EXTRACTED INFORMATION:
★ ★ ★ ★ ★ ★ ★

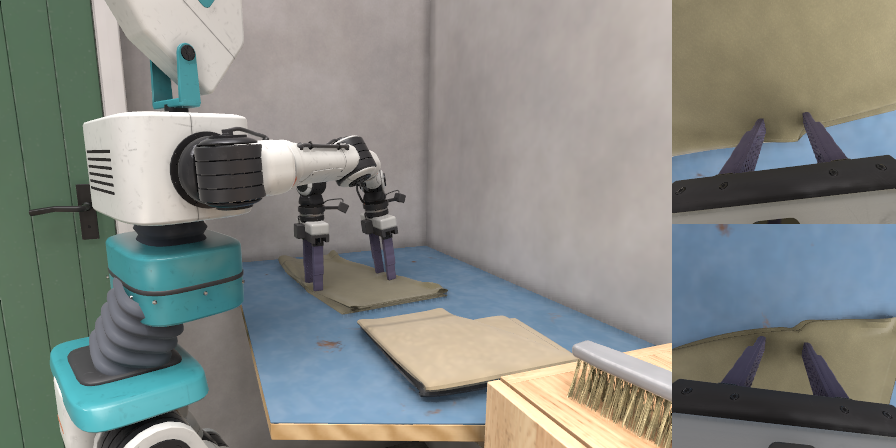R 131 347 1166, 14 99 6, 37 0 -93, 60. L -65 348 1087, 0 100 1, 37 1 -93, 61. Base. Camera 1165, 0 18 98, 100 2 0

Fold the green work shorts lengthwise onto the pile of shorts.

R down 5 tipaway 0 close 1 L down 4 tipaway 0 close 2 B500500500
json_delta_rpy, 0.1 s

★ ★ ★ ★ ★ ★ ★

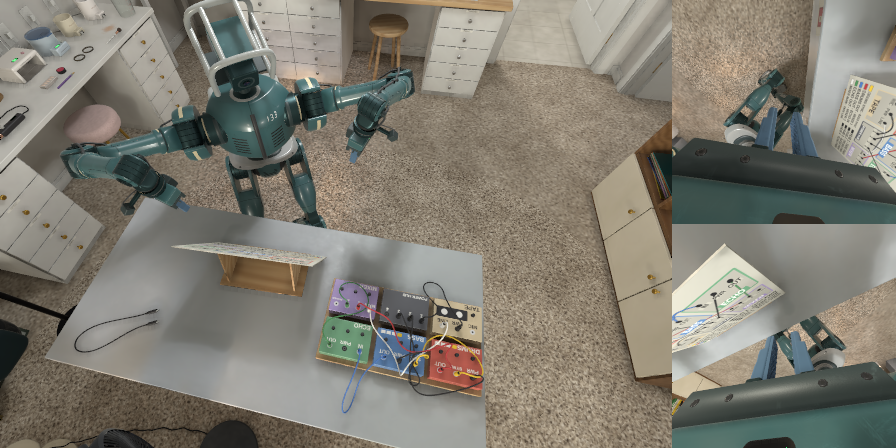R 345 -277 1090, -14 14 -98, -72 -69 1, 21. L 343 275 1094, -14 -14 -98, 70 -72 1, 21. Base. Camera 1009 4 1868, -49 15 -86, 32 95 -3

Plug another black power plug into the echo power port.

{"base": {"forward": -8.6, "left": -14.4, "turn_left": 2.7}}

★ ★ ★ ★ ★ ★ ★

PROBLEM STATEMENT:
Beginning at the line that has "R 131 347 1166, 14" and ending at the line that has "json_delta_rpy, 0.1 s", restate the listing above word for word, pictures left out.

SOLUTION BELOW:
R 131 347 1166, 14 99 6, 37 0 -93, 60. L -65 348 1087, 0 100 1, 37 1 -93, 61. Base. Camera 1165, 0 18 98, 100 2 0

Fold the green work shorts lengthwise onto the pile of shorts.

R down 5 tipaway 0 close 1 L down 4 tipaway 0 close 2 B500500500
json_delta_rpy, 0.1 s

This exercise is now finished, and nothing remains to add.